[openstack-dev] [all][oslo.db][nova] TL; DR Things everybody should know about Galera
Attila Fazekas
afazekas at redhat.com
Tue Feb 10 10:46:53 UTC 2015
----- Original Message -----
> From: "Jay Pipes" <jaypipes at gmail.com>
> To: openstack-dev at lists.openstack.org
> Sent: Monday, February 9, 2015 9:36:45 PM
> Subject: Re: [openstack-dev] [all][oslo.db][nova] TL; DR Things everybody should know about Galera
>
> On 02/09/2015 03:10 PM, Clint Byrum wrote:
> > Excerpts from Jay Pipes's message of 2015-02-09 10:15:10 -0800:
> >> On 02/09/2015 01:02 PM, Attila Fazekas wrote:
> >>> I do not see why not to use `FOR UPDATE` even with multi-writer or
> >>> Is the retry/swap way really solves anything here.
> >> <snip>
> >>> Am I missed something ?
> >>
> >> Yes. Galera does not replicate the (internal to InnnoDB) row-level locks
> >> that are needed to support SELECT FOR UPDATE statements across multiple
> >> cluster nodes.
> >>
> >> https://groups.google.com/forum/#!msg/codership-team/Au1jVFKQv8o/QYV_Z_t5YAEJ
> >
> > Attila acknowledged that.
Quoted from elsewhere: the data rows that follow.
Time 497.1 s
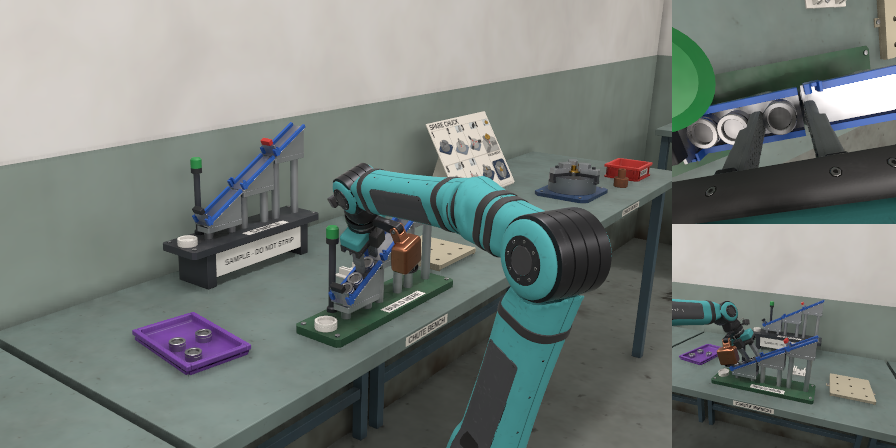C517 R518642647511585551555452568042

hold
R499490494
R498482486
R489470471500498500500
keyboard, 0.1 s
What Attila was saying was that by using it
> > with Galera, the box that is doing the FOR UPDATE locks will simply fail
> > upon commit because a conflicting commit has already happened and arrived
> > from the node that accepted the write. Further what Attila is saying is
> > that this means there is not such an obvious advantage to the CAS method,
> > since the rollback and the # updated rows == 0 are effectively equivalent
> > at this point, seeing as the prior commit has already arrived and thus
> > will not need to wait to fail certification and be rolled back.
>
> No, that is not correct. In the case of the CAS technique, the frequency
> of rollbacks due to certification failure is demonstrably less than when
> using SELECT FOR UPDATE and relying on the certification timeout error
> to signal a deadlock.
>
> > I am not entirely certain that is true though, as I think what will
> > happen in sequential order is:
> >
> > writer1: UPDATE books SET genre = 'Scifi' WHERE genre = 'sciencefiction';
> > writer1: --> send in-progress update to cluster
> > writer2: SELECT FOR UPDATE books WHERE id=3;
> > writer1: COMMIT
> > writer1: --> try to certify commit in cluster
> > ** Here is where I stop knowing for sure what happens **
> > writer2: certifies writer1's transaction or blocks?
>
> It will certify writer1's transaction. It will only block another thread
> hitting writer2 requesting write locks or write-intent read locks on the
> same records.
>
> > writer2: UPDATE books SET genre = 'sciencefiction' WHERE id=3;
> > writer2: COMMIT --> One of them is rolled back.
> >
The other transaction can be rolled back before you do an actual commit:
writer1: BEGIN
writer2: BEGIN
writer1: update test set val=42 where id=1;
writer2: update test set val=42 where id=1;
writer1: COMMIT
writer2: show variables;
ERROR 1213 (40001): Deadlock found when trying to get lock; try restarting transaction
As you can see 2th transaction failed without issuing a COMMIT after the 1th one committed.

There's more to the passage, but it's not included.